Using RudderStack To Backfill Data In Mixpanel

We recently announced our partnership with Mixpanel, and for the last several months we've been busy building dashboards driving insights as a result of connecting RudderStack to Mixpanel. Unfortunately, our analysis was limited to the timeframe from when we started submitting data. To report from an earlier start date, we needed a way to load previously processed RudderStack data into Mixpanel.

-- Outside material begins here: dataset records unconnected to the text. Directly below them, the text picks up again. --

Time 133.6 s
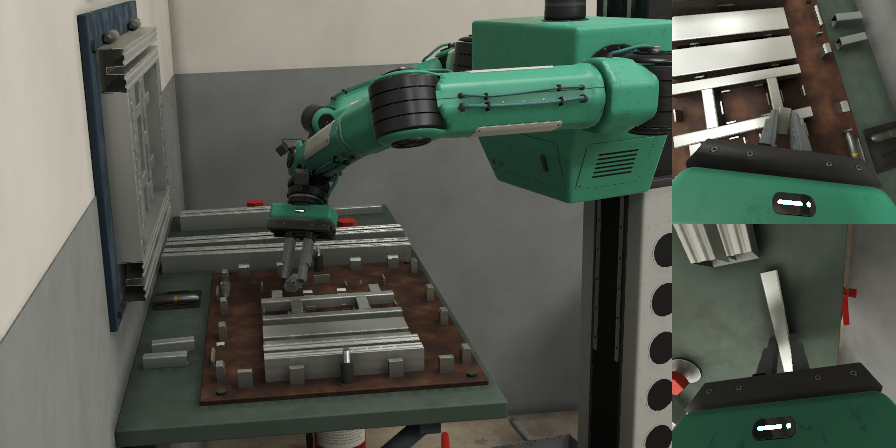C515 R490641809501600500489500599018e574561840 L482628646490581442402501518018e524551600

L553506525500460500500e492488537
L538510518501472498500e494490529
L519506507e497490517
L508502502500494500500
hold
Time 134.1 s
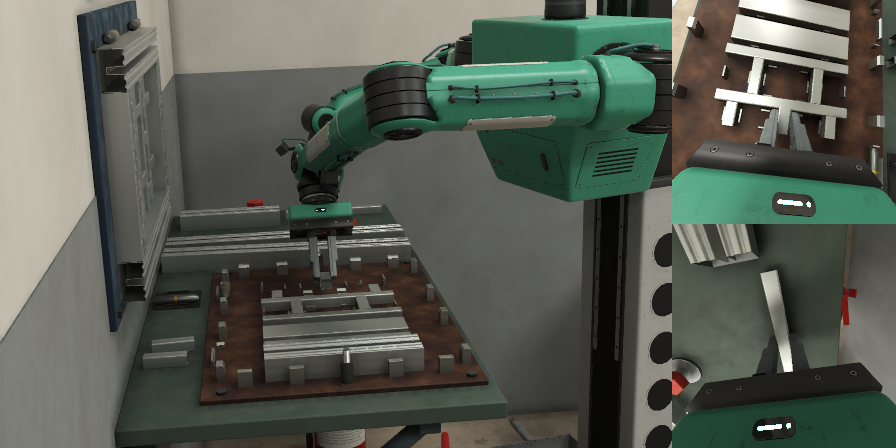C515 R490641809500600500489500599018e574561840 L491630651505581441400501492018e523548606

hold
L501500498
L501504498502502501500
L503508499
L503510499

To accomplish this, we explored two options:

  • Replay all of the events from our S3 bucket and send them to Mixpanel
  • Create a RudderStack Warehouse Action to replay the data already stored in our snowflake warehouse

The first option, replaying events from our S3 bucket and sending them to Mixpanel, was the most obvious. With a new user transformation to update the timestamp for this backfill source, we thought we'd be up and running in no time. In general this approach makes a lot of sense, but we've made considerable changes to our stack in the past six months, and we changed our naming conventions when we implemented our Tracking Plans. So this option meant we'd be creating a bunch of extra user profile and event properties in Mixpanel which have been previously deprecated within our RudderStack app. We could clean up this noise within the user transformation, but we decided it might be easier to do this within the data warehouse.

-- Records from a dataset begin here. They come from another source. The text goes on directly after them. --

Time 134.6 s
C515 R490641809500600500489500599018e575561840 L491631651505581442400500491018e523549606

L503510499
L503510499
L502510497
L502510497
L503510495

So, we went with option number two: create a RudderStack Warehouse Action to replay the data already stored in our snowflake warehouse. By leveraging Snowflake, we could clean, prep and test the data loading it into a staging project within Mixpanel prior to loading it into production. This route also allowed us to normalize the data schema and pair down the number of properties we wanted to load to only those important to our specific Mixpanel use cases. Yes, similar to the S3 option, this could have been done with user transformations, but we decided cleaning up the data and normalizing schemas in a database would be easier. Here's how we did it:

Step 1: Determine the right Track, Identify and Page calls

If you are new to RudderStack, you may not be familiar with the schema RudderStack creates to store the different event types and track calls in the data warehouse. For our use case we were principally focused on user conversion activity pre and post conversion, so we wanted to process prior identify calls along with the page and track calls from our website. All of these prior events would be loaded into a single "replay" table along with an event type column - which would be used in the user transformation from the Warehouse Action. If we only needed to replay our page calls, we could have used the warehouse action on the page_view table from within Snowflake, but because we have over a dozen different event types, we made the decision to consolidate all of the events into a single replay and only run the Warehouse Action once as opposed to running multiple Warehouse Actions, one for each event type table in Snowflake.

Step 2: Create the staging table in Snowflake

As we mentioned above, we wanted to replay events from a variety of different page, track and identify tables, each of which has more columns than we need. We decided to consolidate the various tables into a single replay table that would be the source for a single warehouse action. This also allowed us to rename events and properties from older events that have since changed. If we did not rename the columns in the new table, we could still create formulas within Mixpanel to combine the various properties, but it's much easier to clean this up in snowflake and/or a user transformation.

Review Mixpanel lexicon

When creating the new table, it was helpful to review the Mixpanel Lexicon in our production instance to review the event and user profile properties. It's important to note that both RudderStack and Mixpanel are case sensitive and since the RudderStack schema in Snowflake is created in all capitals, these columns would need to be modified within the user transformation.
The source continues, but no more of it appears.